In 2016, Peter Taksøe-Jensen concluded that Denmark is an Arctic great power because of Greenland and the Faroe Islands, making the Danish Arctic Policy in many ways dependent on them.

Faroese interests are not necessarily aligned with Danish or American interests.

== The Arctic Council ==
The Faroe Islands are members of the Arctic Council in delegation with Denmark and Greenland.

Every other year there is a ministerial meeting of the Arctic Council that the Faroese Government representative participates in.

Faroese officials also participate in the SAO (Senior Arctic Official) meetings, which are the highest level of meetings, as well as in the meetings of the SDWG and PAME working groups, in addition to other relevant meetings.

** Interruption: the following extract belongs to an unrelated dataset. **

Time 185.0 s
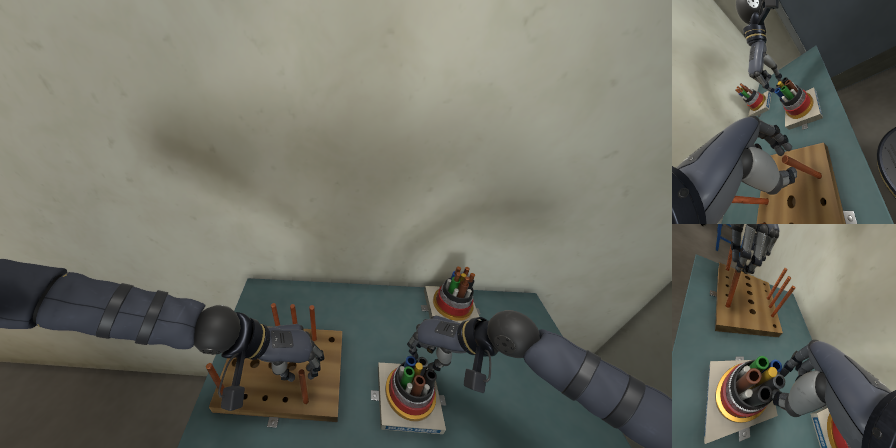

The majority of issues addressed in the Arctic Council concern topics that the Faroe Islands have a say in. The Faroe Islands prioritize ensuring that they are present to influence and develop the decisions made in the Arctic Council to be suitable for the Faroese interests. The interest being particular focused on natural resources, sustainable fishing, research, and culture.

The 2019 Faroese foreign policy report aimed to pursue independent membership in the Arctic Council. The same goal is not in the 2022 Arctic Strategy, but one of the objectives of Faroese arctic policy is to enhance the Faroe Islands' influence within the Arctic Council.